Es célebre entre los dramaturgos la frase de Chejov en la que recomienda que,


si en la primera escena escribís que cuelga de un clavo un arma, en la última el
personaje debe matarse con ella; si no se dispara con ella, el arma no debería
estar en el escenario. Así de calculado debe ser todo: no dejar lugar a la
improvisación ni a los arranques poéticos inútiles. Este principio dramático que
rige toda su producción teatral chejoviana se aplica perfectamente a su narrativa.
Allí nada es gratuito. Todo tiene una finalidad, aun cuando nunca persiga un fin
didáctico o moralista.
Los relatos cortos de Chejov son clases magistrales de narrativa. Hemingway
aseguraba que lo había aprendido todo de él (aunque decía lo mismo sobre
Stephen Crane y de Ring Lardner); Cheever decía que en Chejov ya estaba todo
lo concerniente al arte de narrar; Carver lo elevaba sin vacilar al podio de Maestro.
Y en cierta medida tenían razón. El arte de narrar brevemente, buscando una
contundencia que asegure el resultado de impacto en el relato, toma forma
definitiva en el trabajo literario de Chejov.
Cuando uno lee a la triada clásica rusa sabe que tiene ante sí la obra de
monomaníacos desaforadamente perdidos en la búsqueda de una causa: Tolstoi
nos propone un camino hacia la redención de un socialismo pacifista y campesino;
Dostoievsky, un nihilismo de colofón cristiano; Gorky, un humanismo social.

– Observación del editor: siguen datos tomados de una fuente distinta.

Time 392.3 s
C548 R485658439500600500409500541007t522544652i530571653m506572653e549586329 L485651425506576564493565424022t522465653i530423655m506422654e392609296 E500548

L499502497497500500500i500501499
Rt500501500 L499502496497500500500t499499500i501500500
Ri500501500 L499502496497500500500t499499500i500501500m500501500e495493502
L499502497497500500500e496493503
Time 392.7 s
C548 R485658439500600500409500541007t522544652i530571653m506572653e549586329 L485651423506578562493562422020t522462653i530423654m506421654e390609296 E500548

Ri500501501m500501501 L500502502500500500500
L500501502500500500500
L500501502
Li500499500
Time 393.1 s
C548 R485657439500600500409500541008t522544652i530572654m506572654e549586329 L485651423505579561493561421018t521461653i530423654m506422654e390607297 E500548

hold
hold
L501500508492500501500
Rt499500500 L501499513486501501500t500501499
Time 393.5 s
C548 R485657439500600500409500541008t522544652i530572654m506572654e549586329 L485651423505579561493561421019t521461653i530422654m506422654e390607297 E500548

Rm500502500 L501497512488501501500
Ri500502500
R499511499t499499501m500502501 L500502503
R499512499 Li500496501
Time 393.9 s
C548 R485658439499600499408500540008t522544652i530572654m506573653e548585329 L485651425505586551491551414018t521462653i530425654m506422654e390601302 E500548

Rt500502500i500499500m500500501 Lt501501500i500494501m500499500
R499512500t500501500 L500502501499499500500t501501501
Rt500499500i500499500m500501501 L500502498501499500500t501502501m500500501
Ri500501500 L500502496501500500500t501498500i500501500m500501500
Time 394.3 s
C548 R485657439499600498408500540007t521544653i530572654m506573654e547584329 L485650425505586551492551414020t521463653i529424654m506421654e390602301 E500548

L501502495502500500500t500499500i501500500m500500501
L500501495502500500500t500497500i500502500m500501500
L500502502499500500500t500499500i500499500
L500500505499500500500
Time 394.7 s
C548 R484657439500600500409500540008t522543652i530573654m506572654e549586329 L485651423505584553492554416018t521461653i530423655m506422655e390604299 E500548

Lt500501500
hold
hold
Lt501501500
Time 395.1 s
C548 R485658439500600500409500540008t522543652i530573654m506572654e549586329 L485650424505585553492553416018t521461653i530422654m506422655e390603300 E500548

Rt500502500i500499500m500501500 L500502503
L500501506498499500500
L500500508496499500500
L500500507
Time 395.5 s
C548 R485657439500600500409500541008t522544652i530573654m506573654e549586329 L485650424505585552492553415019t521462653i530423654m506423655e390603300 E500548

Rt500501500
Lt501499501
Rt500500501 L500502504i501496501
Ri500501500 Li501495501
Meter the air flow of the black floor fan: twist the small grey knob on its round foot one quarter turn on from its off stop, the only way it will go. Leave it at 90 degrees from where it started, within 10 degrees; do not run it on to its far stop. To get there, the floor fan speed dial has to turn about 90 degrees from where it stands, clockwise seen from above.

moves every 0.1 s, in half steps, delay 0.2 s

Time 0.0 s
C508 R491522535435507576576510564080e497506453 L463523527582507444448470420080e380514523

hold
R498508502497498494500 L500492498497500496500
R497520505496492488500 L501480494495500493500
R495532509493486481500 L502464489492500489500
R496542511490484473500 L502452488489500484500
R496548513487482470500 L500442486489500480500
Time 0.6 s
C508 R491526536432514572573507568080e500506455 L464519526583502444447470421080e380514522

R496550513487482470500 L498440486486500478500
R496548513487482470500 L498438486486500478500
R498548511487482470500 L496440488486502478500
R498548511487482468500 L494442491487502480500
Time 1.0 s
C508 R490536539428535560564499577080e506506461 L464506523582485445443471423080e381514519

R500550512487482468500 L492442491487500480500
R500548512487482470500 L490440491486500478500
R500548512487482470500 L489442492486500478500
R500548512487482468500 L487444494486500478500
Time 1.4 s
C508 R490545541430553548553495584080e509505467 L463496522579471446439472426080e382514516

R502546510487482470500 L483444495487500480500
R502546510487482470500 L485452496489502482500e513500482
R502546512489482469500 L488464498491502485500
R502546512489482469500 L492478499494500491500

Chejov decepciona en este punto: “No he adquirido una perspectiva política, ni
filosófica, ni religiosa sobre la vida. Tengo que limitarme a las descripciones de
cómo mis personajes aman, se casan, tienen hijos, hablan y se mueren”, escribía
Chejov en una de sus cartas tratando de justificar la índole de sus relatos; y en
esos argumentos encontramos también la explicación de lo que en su tiempo
harán Hemingway, Cheever y Carver. Gran parte de la narrativa breve de los
estadounidenses sería impensable sin el precedente que constituye la obra de
Chejov.
Pero no nos dejemos engañar. Esta brevedad sólo adquiere valor literario en
consonancia con la densidad de lo narrado. Los relatos breves de Chejov podrían
haberse convertido en novelas, porque lo contado excede la escena puntual
significativa. Pero en Chejov la decisión económica obedece a una exigencia
estética. En cada relato condensa un universo por desglosar y, en muchos casos,
hay para desentrañar sentidos latentes a través de la simpleza de la anécdota. A
Chejov le cabe lo que Bergman aseguraba sobre el material de un guión: que hay
mayores posibilidades para hacer una película a partir de un cuento que de una
novela por todo lo que en el primero existe condensado.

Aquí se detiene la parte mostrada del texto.